Weekly Reading Round-Up
Between the Fall of Poppies tour and working on Stand Alone #4, I’ve been very remiss with the Weekly Reading Round-Ups! So here’s a bit of a catch-up. I can’t remember everything I’ve read over the past few weeks, but here are some of the highlights:
— Josephine Tey’s Miss Pym Disposes. Don’t laugh, but I bought this years ago at a used bookstore thinking it was by Barbara Pym
. Once I got myself unmuddled, it took me a little while to wrap my head around the fact that this psychological drama (and, belatedly, murder mystery) set at a school for PE teachers in England was by the same woman who had written one of my all time favorites, The Daughter of Time
. As always with Tey, it’s beautifully written, with finely drawn characters, and flashes of insight into human nature. My copy is crumbling apart and I’m oh so delighted I stumbled upon it all those years ago.
— Juliana Gray’s A Most Extraordinary Pursuit. This isn’t out yet, but eventually it will be, at which point fans of Deanna Raybourn and Elizabeth Peters should rejoice, because Miss Truelove, the heroine of this new mystery series, is very much in the vein of those intrepid Victorian maidens. (Also Veronica Speedwell of Deanna’s latest, A Curious Beginning
— although I have the feeling that Miss Speedwell and Miss Truelove might take umbrage with each other and have to be refereed by Amelia Peabody). A rollicking good adventure! (Full disclosure, Juliana Gray is the pen name of my bestie and Forgotten Room co-writer, Beatriz Williams– but I would have enjoyed this book just as much if it had been written by someone I severely disliked. Although in that case I would have probably been annoyed by enjoying it so much.)
— H.P. Wood’s Magruder’s Curiosity Cabinet. Another book that’s not out yet and one that wasn’t at all what I expected. When I saw the blurb about a lost English girl winding up among the sideshows of Coney Island, I’d imagined a gently satirical coming of age story. It’s certainly a coming of age story, but a very richly textured, multi-narrative, dark and gripping coming of age story set against a plague epidemic, a government cover-up, and the best and worst of human character that comes out in those sorts of desperate circumstances. Narrators include Kitty, the English girl; Zeph, a legless African-American man; Ros, a transvestite; and a host of others. Fascinating and deeply compelling.
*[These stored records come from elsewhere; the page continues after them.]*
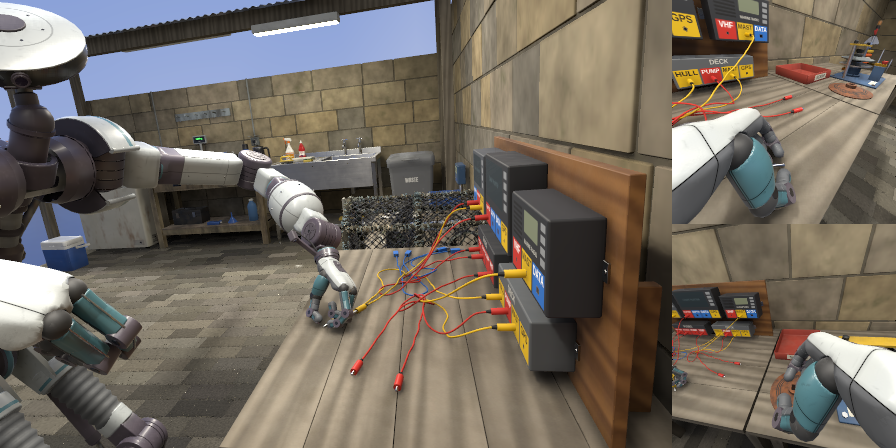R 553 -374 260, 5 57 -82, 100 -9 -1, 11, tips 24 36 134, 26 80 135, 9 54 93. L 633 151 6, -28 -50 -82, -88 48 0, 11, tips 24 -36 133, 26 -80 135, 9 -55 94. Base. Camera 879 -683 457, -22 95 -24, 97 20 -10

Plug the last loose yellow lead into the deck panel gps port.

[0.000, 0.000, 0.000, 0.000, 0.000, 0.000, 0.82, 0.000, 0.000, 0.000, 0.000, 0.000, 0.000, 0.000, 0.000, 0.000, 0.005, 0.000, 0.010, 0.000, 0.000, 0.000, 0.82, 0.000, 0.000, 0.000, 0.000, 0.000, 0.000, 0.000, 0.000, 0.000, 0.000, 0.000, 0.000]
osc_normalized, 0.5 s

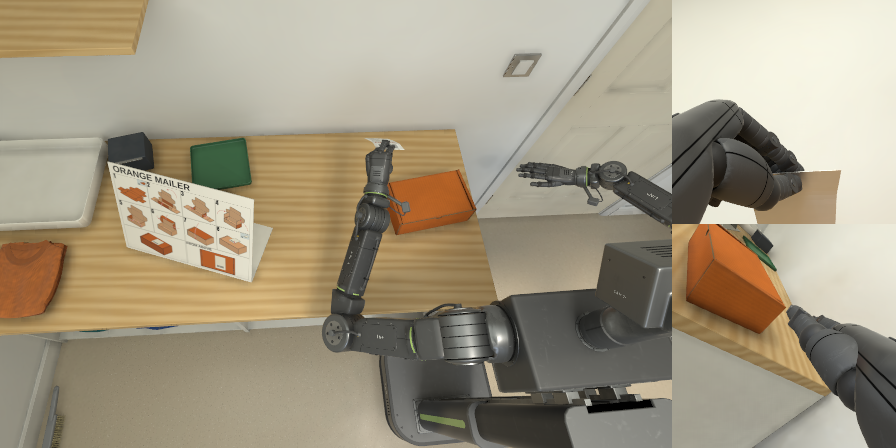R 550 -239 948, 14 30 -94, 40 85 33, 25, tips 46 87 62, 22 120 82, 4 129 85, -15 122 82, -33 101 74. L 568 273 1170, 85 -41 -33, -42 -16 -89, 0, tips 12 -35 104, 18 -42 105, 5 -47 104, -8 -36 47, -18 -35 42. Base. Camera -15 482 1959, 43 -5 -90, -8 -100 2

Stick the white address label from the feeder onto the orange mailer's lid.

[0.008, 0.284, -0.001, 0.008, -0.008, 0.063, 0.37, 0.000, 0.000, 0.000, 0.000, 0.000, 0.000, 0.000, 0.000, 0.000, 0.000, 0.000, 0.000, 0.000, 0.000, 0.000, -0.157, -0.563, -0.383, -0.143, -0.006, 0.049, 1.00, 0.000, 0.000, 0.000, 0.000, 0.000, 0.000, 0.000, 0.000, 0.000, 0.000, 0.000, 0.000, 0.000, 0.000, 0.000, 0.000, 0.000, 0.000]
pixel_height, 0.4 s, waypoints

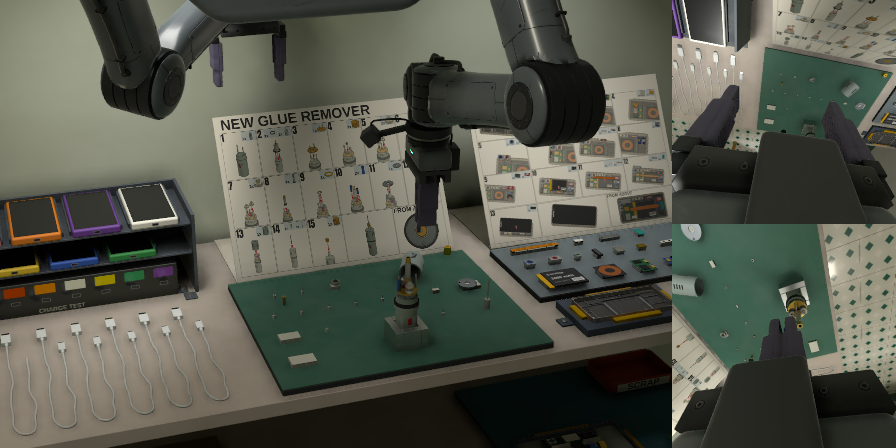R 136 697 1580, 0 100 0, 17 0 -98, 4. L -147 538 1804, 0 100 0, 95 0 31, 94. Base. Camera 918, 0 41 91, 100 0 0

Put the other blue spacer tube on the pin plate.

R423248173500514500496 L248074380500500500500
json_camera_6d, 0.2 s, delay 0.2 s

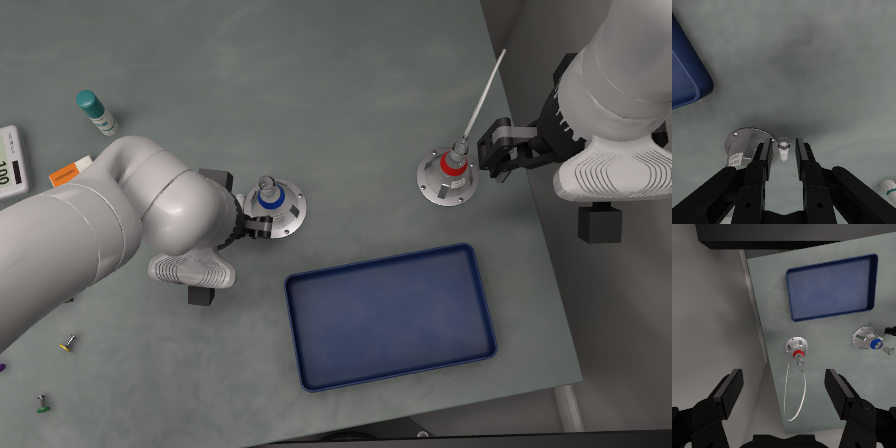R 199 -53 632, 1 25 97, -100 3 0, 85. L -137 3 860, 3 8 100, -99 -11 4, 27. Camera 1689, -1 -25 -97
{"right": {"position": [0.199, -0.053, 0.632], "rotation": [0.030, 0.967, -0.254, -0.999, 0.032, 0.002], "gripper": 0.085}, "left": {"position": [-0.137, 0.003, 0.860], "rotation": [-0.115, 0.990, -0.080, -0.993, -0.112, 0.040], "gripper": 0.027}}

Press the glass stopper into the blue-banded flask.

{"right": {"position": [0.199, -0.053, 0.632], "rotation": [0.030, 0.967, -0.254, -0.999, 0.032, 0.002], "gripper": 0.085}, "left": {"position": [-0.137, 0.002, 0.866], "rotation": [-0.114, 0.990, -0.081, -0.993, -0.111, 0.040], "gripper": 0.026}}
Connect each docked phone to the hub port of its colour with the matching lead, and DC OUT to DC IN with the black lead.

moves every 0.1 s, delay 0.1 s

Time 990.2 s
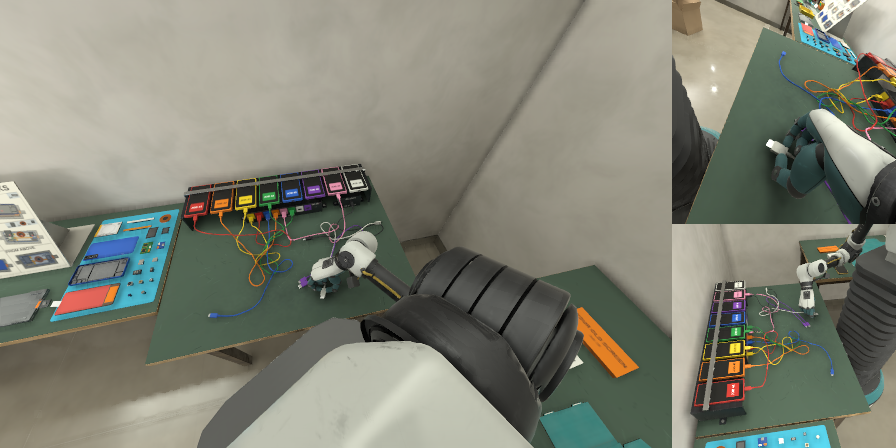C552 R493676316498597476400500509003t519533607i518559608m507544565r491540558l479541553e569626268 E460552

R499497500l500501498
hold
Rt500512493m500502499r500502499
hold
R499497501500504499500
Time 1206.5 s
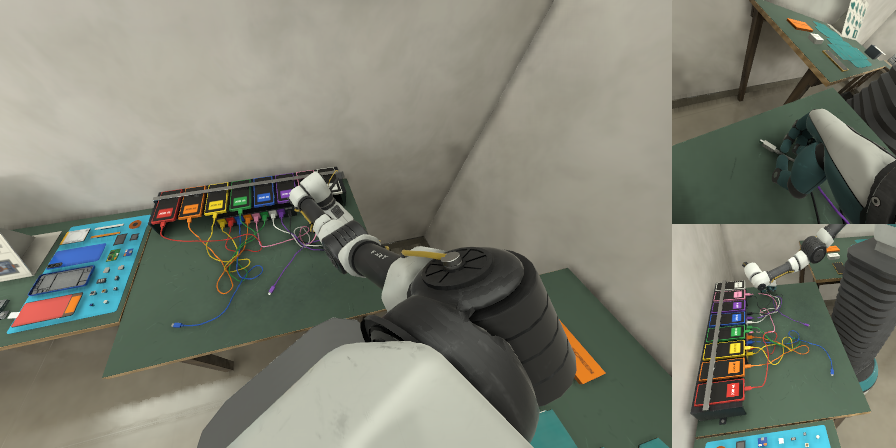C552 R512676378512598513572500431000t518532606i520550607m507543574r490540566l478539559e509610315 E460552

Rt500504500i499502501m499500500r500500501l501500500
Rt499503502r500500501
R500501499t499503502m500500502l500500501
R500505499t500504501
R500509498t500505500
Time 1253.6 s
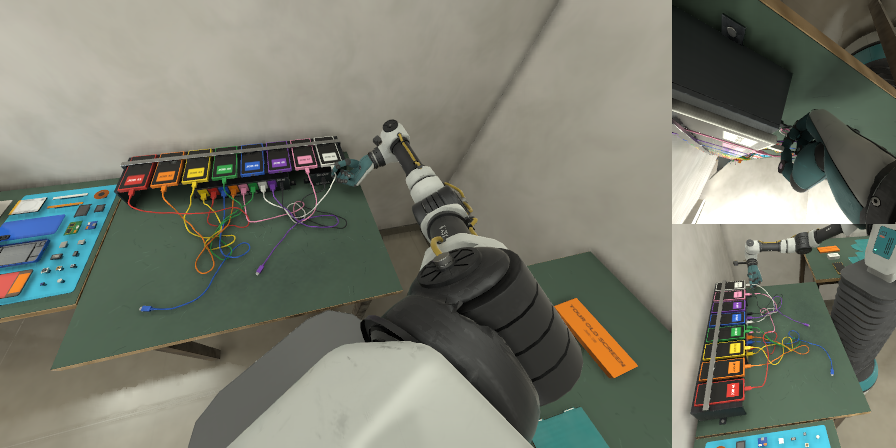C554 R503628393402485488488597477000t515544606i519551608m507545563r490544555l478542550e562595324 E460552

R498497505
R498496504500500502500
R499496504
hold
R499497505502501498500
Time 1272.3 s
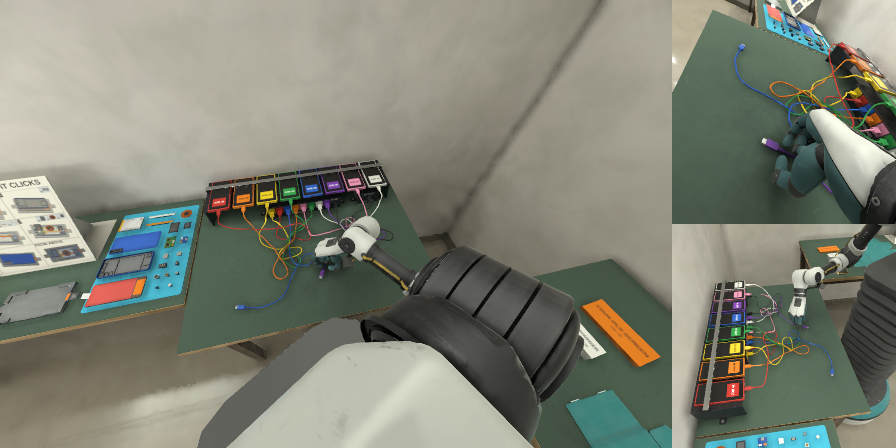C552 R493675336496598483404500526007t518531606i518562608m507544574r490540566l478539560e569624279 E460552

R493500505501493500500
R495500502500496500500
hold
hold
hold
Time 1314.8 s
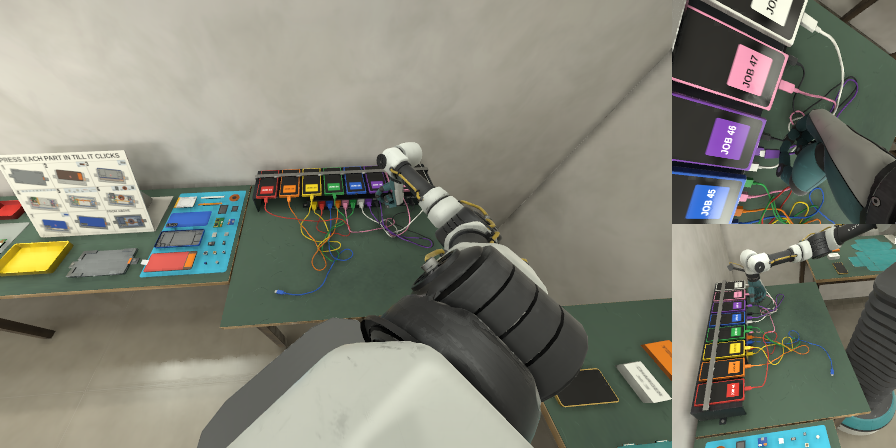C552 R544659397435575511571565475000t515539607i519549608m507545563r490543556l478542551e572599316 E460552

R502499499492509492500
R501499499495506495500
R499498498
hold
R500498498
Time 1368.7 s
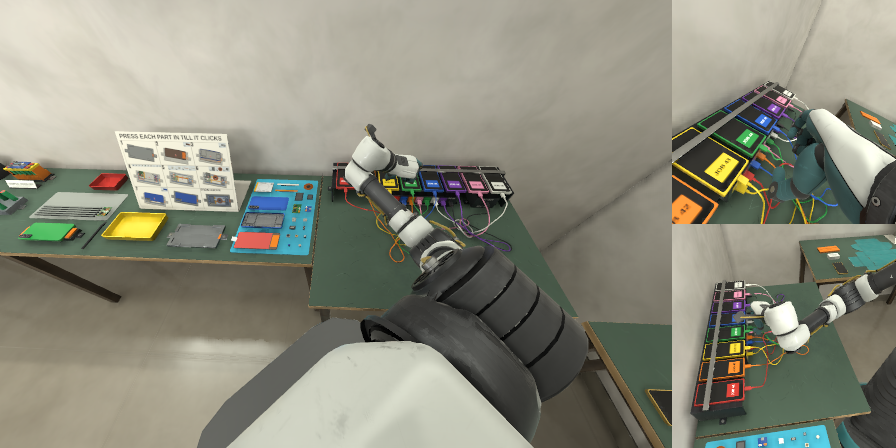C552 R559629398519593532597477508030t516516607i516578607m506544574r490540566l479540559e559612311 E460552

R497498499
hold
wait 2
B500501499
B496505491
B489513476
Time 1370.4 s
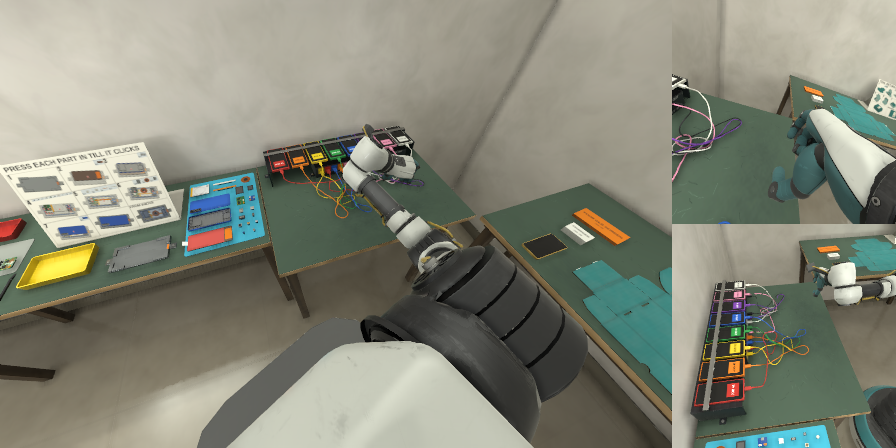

Definitely an “I can’t put it down” book with compulsively readable prose.
What have you been reading this week?
YES! *feverishly adds A Most Extraordinary Pursuit* to Get to Read list*
Since my last post here I’ve read and loved Sorceror to the Crown by Zen Cho, Overseas by Beatriz Williams, and Christ the Lord Out of Egypt by Anne Rice.
Woo Hoo Sorcerer to the Crown love!
I finished Fall of Poppies last night and liked it very much indeed.
Also read and enjoyed a mystery called Full Dark House by Christopher Fowler, an old Kasey Michaels, Masquerade in the Moonlight, Barbara Hinske’s Uncovering Secrets, and Peter Mayle’s A Good Year.
I’m totally confused/speechless over how Juliana Gray and Beatrice Williams are the same person! What! Totally shocked!
Anyway I read
Cold-Hearted Rake by Lisa Kleypas
Curtsies and Conspiracies by Gail Carriger
Playing by the Greek’s Rules by Sarah Morgan
Beguiled by Deeanne Gist and J. Mark Bertrand
I’ve been wanting to read more Karen White and the library had “Falling Home” available pretty much immediately for kindle so I read that and loved it.
I’ve been working my way through all the Graphic Novels I got at the library…
Other than that, I’ve been reading the Leland Sisters books by Marissa Doyle, think Regency Magic, but set during Queen Victoria’s rise to power. It has a very Lauren does YA vibe to it, so I think everyone here would love it.
Mama read The Bespoken Mile by March Cost, also Mignon G Eberhart mysteries With this Ring, Speak No Evil & Hangman’s Whip. I finished My American Duchess (first Eloisa James, loved it), then read Od Magic by Patricia A. McKillip (my first exposure to her, also great!) and now am reading A Discovery of Witches by Deborah Harkness. It’s a bit slow going, but I’m gonna stick with it because heard so much good stuff about it.
I read Beatriz Williams’s Tiny Little Thing and Along The Infinite Sea. One follows on from the other but Infinite Sea is not strictly speaking a sequel. It is for one of the main characters, Pepper, but the story told in flashback is a stand-alone and is like chalk and cheese against Tiny. I think that’s why I loved it so much, it was totally unexpected. Actually I loved them both even though they were so very different from each other.